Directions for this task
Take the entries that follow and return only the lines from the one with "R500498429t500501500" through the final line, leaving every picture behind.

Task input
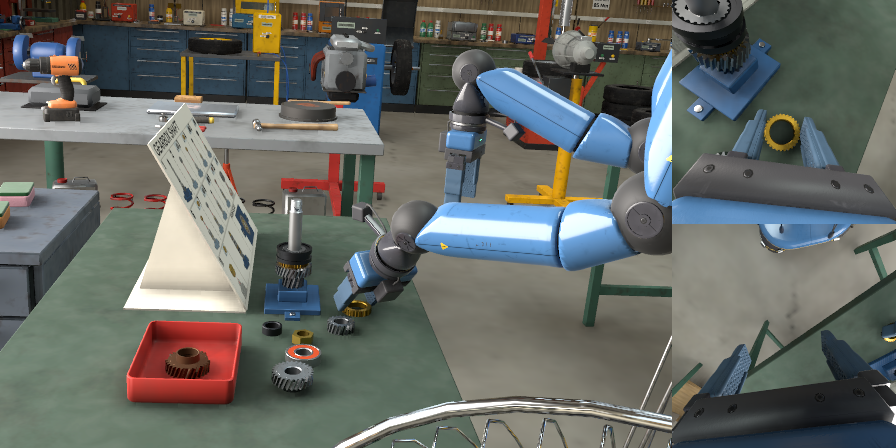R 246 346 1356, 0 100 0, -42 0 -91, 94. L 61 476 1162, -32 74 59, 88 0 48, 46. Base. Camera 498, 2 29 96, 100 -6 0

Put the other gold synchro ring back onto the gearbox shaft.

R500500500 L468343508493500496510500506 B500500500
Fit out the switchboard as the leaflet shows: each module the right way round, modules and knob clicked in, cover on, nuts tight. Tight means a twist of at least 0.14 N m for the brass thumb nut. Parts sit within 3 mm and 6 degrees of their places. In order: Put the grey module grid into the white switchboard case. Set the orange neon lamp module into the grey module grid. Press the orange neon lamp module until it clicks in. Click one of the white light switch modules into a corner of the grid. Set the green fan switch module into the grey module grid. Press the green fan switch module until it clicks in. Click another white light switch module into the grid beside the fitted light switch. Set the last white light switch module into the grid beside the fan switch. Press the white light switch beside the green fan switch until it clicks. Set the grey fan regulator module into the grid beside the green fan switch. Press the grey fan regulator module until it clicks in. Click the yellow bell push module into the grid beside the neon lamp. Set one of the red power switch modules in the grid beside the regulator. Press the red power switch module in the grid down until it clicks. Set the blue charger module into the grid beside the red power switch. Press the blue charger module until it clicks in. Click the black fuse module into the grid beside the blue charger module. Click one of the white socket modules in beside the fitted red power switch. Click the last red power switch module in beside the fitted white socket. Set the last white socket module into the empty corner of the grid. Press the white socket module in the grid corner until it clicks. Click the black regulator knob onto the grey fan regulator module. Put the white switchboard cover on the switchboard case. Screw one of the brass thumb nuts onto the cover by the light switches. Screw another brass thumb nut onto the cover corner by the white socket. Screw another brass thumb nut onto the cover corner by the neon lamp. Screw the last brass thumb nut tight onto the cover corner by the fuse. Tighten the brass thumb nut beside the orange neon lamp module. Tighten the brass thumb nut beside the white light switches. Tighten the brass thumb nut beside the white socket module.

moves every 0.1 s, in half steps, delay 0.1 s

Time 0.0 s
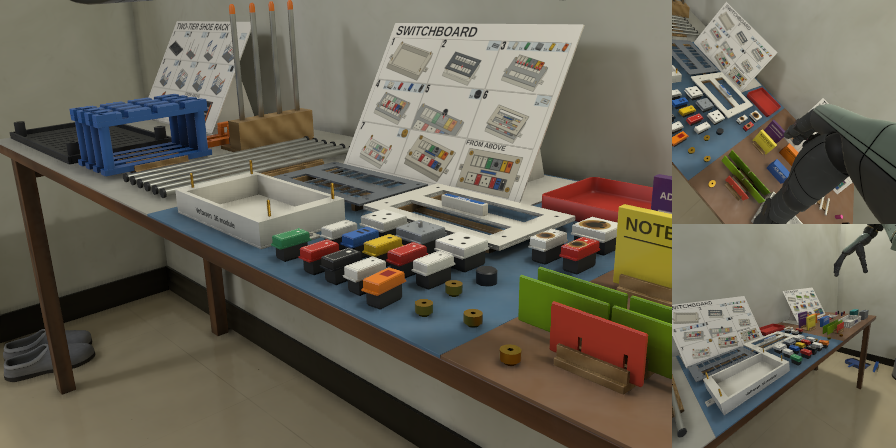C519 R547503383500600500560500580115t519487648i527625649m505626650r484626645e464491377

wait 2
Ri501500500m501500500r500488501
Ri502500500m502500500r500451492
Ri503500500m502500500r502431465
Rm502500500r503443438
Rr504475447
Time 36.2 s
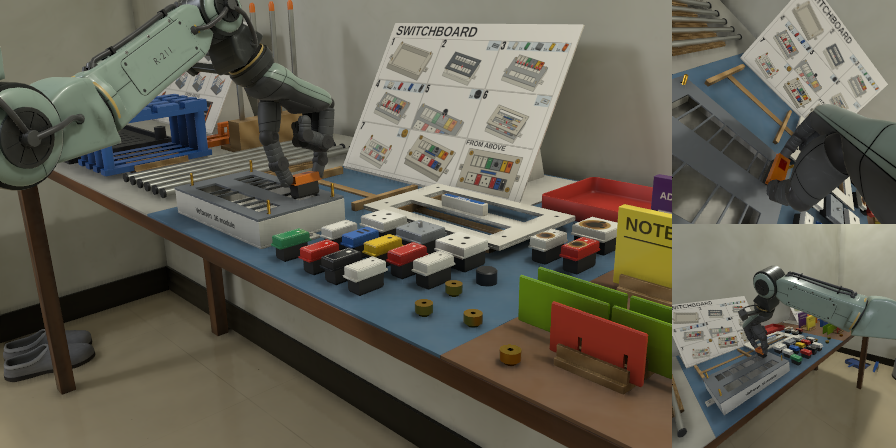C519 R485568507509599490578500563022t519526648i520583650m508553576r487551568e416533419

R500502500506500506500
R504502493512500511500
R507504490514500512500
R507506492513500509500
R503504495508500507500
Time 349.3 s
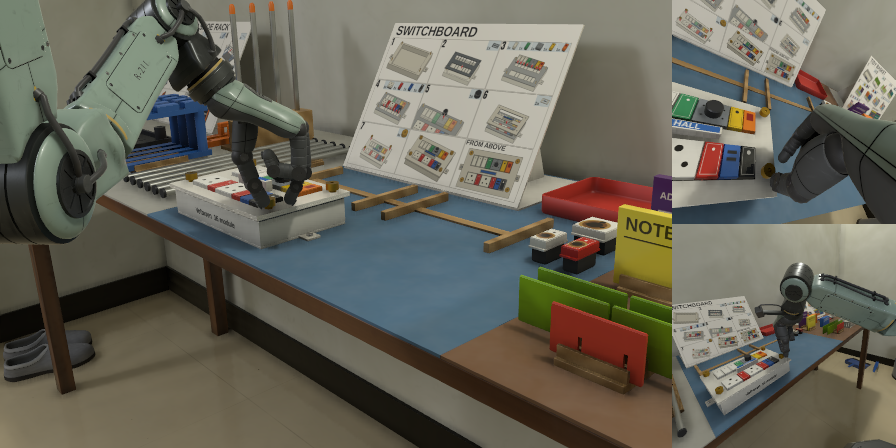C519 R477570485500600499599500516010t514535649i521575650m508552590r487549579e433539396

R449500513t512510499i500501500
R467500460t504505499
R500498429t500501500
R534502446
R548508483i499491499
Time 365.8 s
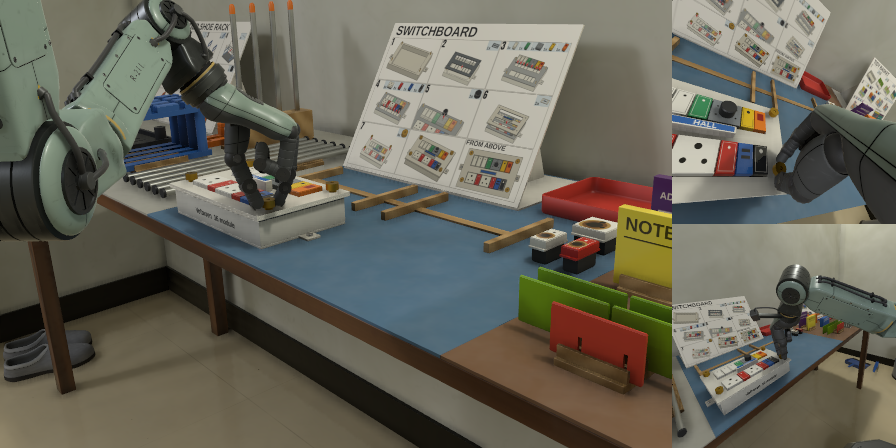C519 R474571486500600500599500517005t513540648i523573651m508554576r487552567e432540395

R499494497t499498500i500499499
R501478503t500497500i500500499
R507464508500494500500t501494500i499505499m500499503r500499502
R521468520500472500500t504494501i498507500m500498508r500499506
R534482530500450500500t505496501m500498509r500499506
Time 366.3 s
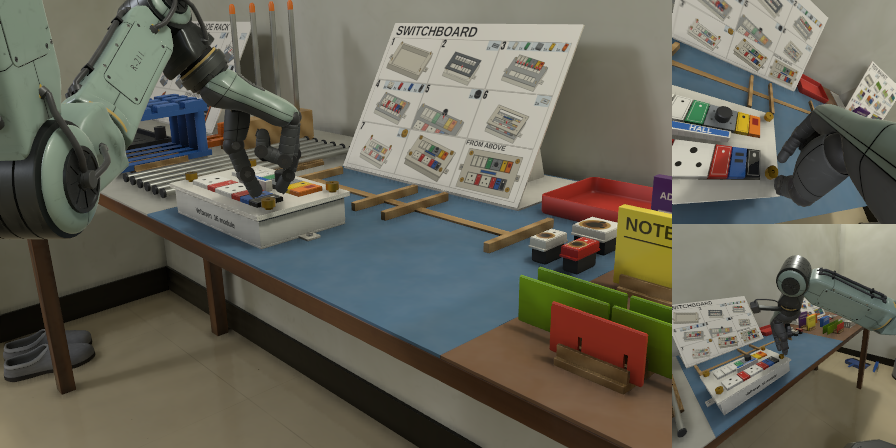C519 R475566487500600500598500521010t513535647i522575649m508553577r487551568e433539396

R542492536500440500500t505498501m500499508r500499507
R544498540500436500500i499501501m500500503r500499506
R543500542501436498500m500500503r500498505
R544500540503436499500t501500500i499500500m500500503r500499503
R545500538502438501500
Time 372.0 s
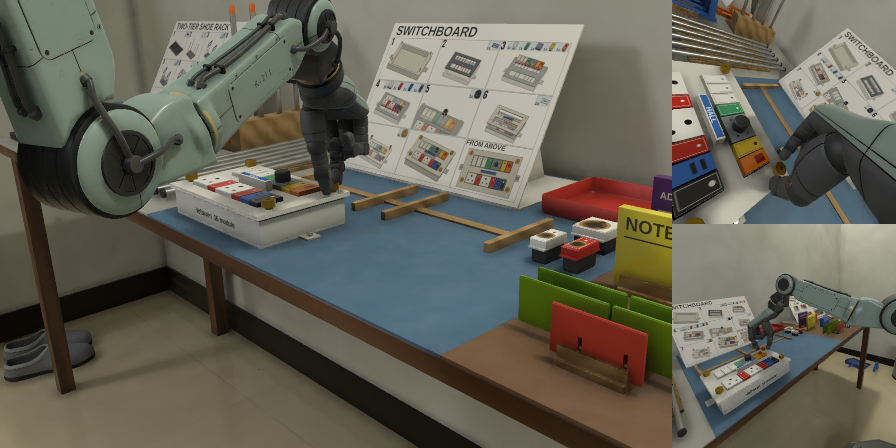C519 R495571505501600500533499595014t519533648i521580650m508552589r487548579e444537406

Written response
R500498429t500501500
R534502446
R548508483i499491499
Time 365.8 s
C519 R474571486500600500599500517005t513540648i523573651m508554576r487552567e432540395

R499494497t499498500i500499499
R501478503t500497500i500500499
R507464508500494500500t501494500i499505499m500499503r500499502
R521468520500472500500t504494501i498507500m500498508r500499506
R534482530500450500500t505496501m500498509r500499506
Time 366.3 s
C519 R475566487500600500598500521010t513535647i522575649m508553577r487551568e433539396

R542492536500440500500t505498501m500499508r500499507
R544498540500436500500i499501501m500500503r500499506
R543500542501436498500m500500503r500498505
R544500540503436499500t501500500i499500500m500500503r500499503
R545500538502438501500
Time 372.0 s
C519 R495571505501600500533499595014t519533648i521580650m508552589r487548579e444537406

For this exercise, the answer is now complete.